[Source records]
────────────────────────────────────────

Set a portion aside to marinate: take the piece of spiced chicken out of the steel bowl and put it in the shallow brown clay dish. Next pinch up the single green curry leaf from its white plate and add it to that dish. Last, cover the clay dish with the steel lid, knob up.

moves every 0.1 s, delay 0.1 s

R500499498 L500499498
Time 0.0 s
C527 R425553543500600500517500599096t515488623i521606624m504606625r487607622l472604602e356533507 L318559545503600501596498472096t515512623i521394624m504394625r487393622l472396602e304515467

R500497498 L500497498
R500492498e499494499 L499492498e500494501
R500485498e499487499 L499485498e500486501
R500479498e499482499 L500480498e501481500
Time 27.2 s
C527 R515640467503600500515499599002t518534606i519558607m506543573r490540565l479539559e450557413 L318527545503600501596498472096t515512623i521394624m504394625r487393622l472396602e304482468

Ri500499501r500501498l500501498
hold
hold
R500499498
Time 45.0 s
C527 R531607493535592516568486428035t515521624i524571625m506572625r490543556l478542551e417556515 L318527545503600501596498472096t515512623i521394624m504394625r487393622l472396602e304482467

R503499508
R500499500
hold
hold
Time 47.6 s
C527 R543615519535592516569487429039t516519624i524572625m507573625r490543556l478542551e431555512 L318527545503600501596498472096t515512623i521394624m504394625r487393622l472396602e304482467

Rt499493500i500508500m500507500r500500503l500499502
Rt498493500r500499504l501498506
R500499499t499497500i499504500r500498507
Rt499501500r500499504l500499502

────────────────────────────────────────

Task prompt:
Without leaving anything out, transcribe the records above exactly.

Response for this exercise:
Set a portion aside to marinate: take the piece of spiced chicken out of the steel bowl and put it in the shallow brown clay dish. Next pinch up the single green curry leaf from its white plate and add it to that dish. Last, cover the clay dish with the steel lid, knob up.

moves every 0.1 s, delay 0.1 s

R500499498 L500499498
Time 0.0 s
C527 R425553543500600500517500599096t515488623i521606624m504606625r487607622l472604602e356533507 L318559545503600501596498472096t515512623i521394624m504394625r487393622l472396602e304515467

R500497498 L500497498
R500492498e499494499 L499492498e500494501
R500485498e499487499 L499485498e500486501
R500479498e499482499 L500480498e501481500
Time 27.2 s
C527 R515640467503600500515499599002t518534606i519558607m506543573r490540565l479539559e450557413 L318527545503600501596498472096t515512623i521394624m504394625r487393622l472396602e304482468

Ri500499501r500501498l500501498
hold
hold
R500499498
Time 45.0 s
C527 R531607493535592516568486428035t515521624i524571625m506572625r490543556l478542551e417556515 L318527545503600501596498472096t515512623i521394624m504394625r487393622l472396602e304482467

R503499508
R500499500
hold
hold
Time 47.6 s
C527 R543615519535592516569487429039t516519624i524572625m507573625r490543556l478542551e431555512 L318527545503600501596498472096t515512623i521394624m504394625r487393622l472396602e304482467

Rt499493500i500508500m500507500r500500503l500499502
Rt498493500r500499504l501498506
R500499499t499497500i499504500r500498507
Rt499501500r500499504l500499502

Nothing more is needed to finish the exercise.